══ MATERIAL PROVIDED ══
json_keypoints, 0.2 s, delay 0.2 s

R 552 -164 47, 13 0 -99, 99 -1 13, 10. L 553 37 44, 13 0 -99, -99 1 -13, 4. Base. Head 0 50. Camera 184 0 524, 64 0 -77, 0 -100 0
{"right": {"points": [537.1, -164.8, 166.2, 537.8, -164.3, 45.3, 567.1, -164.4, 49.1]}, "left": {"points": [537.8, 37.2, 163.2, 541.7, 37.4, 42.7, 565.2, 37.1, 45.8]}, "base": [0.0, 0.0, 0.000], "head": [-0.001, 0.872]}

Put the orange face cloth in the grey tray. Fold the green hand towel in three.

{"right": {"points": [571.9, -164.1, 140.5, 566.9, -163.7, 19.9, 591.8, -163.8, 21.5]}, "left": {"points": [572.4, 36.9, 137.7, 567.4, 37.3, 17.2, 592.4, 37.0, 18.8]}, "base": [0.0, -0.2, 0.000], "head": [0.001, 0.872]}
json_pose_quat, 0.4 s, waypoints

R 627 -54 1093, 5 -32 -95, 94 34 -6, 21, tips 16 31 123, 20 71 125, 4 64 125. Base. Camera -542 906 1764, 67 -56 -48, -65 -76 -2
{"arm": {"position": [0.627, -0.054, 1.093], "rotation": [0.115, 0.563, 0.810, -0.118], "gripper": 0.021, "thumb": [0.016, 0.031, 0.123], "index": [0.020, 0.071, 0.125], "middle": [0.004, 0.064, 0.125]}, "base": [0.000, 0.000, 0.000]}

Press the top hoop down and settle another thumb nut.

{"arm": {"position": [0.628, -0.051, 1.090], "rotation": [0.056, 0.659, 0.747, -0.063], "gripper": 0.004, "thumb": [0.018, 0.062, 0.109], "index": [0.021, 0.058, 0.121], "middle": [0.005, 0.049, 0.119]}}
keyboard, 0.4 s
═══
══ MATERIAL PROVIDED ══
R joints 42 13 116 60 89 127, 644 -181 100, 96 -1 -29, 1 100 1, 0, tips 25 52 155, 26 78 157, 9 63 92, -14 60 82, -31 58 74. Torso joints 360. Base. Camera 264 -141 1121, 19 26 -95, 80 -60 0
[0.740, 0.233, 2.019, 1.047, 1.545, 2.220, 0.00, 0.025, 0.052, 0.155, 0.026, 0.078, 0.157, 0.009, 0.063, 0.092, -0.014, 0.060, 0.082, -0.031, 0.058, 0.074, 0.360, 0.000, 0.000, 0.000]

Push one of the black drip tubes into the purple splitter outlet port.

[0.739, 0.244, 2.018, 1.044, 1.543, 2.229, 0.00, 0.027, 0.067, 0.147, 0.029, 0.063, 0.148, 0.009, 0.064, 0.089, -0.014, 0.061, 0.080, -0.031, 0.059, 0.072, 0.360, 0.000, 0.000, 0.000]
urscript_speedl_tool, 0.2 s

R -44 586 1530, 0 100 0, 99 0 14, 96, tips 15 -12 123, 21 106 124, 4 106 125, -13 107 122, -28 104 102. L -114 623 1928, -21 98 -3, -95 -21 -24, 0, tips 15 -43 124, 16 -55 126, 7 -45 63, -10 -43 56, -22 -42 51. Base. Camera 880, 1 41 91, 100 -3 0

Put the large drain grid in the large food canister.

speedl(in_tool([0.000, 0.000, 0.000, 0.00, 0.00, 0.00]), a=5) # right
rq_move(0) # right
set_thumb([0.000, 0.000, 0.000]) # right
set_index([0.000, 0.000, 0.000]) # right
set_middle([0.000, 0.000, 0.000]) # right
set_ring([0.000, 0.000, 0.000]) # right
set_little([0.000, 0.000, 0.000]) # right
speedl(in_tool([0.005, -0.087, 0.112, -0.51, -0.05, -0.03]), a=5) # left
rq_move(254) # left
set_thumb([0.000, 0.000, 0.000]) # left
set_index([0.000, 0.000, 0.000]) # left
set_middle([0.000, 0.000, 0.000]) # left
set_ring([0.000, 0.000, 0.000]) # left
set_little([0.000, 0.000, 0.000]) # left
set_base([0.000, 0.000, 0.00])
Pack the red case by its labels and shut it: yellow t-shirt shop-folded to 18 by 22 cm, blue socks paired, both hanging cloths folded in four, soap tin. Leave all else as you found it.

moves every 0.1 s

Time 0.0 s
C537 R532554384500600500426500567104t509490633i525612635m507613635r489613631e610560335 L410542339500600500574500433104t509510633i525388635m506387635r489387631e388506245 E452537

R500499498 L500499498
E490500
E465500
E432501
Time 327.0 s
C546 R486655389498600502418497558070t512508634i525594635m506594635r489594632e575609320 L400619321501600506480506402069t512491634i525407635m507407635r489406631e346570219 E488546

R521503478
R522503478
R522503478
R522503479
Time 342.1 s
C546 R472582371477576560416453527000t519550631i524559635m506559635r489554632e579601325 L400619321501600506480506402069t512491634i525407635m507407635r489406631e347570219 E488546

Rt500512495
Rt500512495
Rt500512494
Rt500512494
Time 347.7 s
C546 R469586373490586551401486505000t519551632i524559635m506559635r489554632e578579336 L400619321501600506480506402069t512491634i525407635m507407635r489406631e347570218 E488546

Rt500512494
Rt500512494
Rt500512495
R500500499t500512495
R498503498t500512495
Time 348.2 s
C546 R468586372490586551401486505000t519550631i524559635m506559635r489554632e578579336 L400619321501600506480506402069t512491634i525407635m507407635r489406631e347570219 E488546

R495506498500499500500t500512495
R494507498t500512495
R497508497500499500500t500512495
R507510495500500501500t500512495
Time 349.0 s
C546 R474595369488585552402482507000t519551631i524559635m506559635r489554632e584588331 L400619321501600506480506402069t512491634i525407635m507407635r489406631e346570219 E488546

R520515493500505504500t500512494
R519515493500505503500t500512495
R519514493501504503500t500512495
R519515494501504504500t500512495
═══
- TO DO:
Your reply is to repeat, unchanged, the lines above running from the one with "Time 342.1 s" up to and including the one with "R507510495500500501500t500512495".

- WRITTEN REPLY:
Time 342.1 s
C546 R472582371477576560416453527000t519550631i524559635m506559635r489554632e579601325 L400619321501600506480506402069t512491634i525407635m507407635r489406631e347570219 E488546

Rt500512495
Rt500512495
Rt500512494
Rt500512494
Time 347.7 s
C546 R469586373490586551401486505000t519551632i524559635m506559635r489554632e578579336 L400619321501600506480506402069t512491634i525407635m507407635r489406631e347570218 E488546

Rt500512494
Rt500512494
Rt500512495
R500500499t500512495
R498503498t500512495
Time 348.2 s
C546 R468586372490586551401486505000t519550631i524559635m506559635r489554632e578579336 L400619321501600506480506402069t512491634i525407635m507407635r489406631e347570219 E488546

R495506498500499500500t500512495
R494507498t500512495
R497508497500499500500t500512495
R507510495500500501500t500512495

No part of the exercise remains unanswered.